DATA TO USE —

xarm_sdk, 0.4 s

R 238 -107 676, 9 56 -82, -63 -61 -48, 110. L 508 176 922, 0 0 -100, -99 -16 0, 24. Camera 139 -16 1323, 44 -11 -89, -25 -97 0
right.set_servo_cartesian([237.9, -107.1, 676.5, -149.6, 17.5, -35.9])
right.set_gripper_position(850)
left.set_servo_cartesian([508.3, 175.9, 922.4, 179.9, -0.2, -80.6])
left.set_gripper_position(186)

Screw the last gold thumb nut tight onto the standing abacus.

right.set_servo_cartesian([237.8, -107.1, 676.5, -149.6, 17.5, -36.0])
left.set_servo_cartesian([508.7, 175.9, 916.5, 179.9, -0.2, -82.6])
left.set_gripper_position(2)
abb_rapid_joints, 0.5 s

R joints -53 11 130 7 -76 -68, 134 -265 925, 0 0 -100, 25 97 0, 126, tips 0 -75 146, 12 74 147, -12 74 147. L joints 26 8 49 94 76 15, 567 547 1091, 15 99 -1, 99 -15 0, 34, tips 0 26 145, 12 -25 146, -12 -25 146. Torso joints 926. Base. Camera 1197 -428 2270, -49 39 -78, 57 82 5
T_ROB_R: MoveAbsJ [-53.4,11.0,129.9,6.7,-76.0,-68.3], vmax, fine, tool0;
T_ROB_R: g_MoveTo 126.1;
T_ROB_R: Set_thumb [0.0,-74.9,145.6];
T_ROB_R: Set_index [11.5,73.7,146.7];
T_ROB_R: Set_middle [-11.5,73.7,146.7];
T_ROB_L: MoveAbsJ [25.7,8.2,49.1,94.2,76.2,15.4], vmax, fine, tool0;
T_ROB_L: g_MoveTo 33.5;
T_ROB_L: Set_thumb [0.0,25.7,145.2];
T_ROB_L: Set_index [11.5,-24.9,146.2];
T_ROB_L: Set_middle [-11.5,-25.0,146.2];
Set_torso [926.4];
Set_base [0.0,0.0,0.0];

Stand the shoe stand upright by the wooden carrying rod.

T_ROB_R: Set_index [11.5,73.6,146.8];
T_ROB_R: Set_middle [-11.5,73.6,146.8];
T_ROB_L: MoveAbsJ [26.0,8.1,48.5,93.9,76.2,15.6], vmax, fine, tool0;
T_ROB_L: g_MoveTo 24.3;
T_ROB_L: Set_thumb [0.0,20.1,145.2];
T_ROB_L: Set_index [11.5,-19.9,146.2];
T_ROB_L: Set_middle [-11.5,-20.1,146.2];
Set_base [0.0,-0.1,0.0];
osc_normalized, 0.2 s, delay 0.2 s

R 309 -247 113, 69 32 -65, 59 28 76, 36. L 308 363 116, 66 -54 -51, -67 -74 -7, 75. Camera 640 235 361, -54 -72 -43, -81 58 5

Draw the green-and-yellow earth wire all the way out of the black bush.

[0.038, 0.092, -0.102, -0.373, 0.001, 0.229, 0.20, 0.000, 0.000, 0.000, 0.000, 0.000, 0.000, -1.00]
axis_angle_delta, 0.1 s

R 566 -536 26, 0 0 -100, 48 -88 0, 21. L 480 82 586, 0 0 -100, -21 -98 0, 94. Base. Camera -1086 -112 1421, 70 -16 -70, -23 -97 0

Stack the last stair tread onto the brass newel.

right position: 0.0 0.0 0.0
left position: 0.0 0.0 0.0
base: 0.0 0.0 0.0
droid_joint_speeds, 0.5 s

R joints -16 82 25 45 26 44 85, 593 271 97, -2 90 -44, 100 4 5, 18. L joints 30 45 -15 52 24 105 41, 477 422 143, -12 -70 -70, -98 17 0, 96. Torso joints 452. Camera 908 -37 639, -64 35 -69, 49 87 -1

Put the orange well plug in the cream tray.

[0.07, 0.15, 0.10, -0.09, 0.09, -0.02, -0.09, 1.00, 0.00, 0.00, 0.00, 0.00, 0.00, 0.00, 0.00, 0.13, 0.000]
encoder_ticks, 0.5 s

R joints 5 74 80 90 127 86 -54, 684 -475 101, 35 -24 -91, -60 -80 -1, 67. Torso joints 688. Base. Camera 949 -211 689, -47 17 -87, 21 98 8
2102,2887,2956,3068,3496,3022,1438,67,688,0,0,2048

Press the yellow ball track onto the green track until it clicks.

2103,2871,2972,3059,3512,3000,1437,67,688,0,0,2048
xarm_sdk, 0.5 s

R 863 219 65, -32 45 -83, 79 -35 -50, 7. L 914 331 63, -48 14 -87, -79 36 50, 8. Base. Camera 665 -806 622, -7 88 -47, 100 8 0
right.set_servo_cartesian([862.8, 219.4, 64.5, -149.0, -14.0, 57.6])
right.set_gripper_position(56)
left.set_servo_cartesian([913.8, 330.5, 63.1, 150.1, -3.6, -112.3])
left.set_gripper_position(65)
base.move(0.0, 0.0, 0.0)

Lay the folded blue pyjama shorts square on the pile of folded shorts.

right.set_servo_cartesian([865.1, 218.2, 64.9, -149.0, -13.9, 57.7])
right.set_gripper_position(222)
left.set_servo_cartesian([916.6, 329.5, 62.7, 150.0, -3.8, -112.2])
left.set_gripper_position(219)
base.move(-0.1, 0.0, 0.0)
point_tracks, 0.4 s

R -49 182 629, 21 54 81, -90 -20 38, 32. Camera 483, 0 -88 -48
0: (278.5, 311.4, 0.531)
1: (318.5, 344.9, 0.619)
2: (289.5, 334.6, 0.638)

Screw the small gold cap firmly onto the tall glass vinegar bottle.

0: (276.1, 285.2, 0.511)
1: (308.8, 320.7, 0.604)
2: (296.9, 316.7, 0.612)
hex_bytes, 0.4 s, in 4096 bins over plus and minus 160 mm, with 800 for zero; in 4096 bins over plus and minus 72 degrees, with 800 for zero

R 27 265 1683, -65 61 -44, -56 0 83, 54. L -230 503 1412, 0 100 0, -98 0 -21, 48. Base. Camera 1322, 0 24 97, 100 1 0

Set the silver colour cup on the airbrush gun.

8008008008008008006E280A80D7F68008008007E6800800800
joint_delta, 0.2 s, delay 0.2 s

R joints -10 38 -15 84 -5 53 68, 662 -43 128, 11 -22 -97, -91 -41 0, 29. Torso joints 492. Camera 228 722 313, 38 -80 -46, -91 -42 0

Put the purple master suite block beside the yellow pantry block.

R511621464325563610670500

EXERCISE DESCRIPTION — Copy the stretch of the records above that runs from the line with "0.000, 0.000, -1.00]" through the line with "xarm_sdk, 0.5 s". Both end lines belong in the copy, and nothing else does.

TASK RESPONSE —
[0.038, 0.092, -0.102, -0.373, 0.001, 0.229, 0.20, 0.000, 0.000, 0.000, 0.000, 0.000, 0.000, -1.00]
axis_angle_delta, 0.1 s

R 566 -536 26, 0 0 -100, 48 -88 0, 21. L 480 82 586, 0 0 -100, -21 -98 0, 94. Base. Camera -1086 -112 1421, 70 -16 -70, -23 -97 0

Stack the last stair tread onto the brass newel.

right position: 0.0 0.0 0.0
left position: 0.0 0.0 0.0
base: 0.0 0.0 0.0
droid_joint_speeds, 0.5 s

R joints -16 82 25 45 26 44 85, 593 271 97, -2 90 -44, 100 4 5, 18. L joints 30 45 -15 52 24 105 41, 477 422 143, -12 -70 -70, -98 17 0, 96. Torso joints 452. Camera 908 -37 639, -64 35 -69, 49 87 -1

Put the orange well plug in the cream tray.

[0.07, 0.15, 0.10, -0.09, 0.09, -0.02, -0.09, 1.00, 0.00, 0.00, 0.00, 0.00, 0.00, 0.00, 0.00, 0.13, 0.000]
encoder_ticks, 0.5 s

R joints 5 74 80 90 127 86 -54, 684 -475 101, 35 -24 -91, -60 -80 -1, 67. Torso joints 688. Base. Camera 949 -211 689, -47 17 -87, 21 98 8
2102,2887,2956,3068,3496,3022,1438,67,688,0,0,2048

Press the yellow ball track onto the green track until it clicks.

2103,2871,2972,3059,3512,3000,1437,67,688,0,0,2048
xarm_sdk, 0.5 s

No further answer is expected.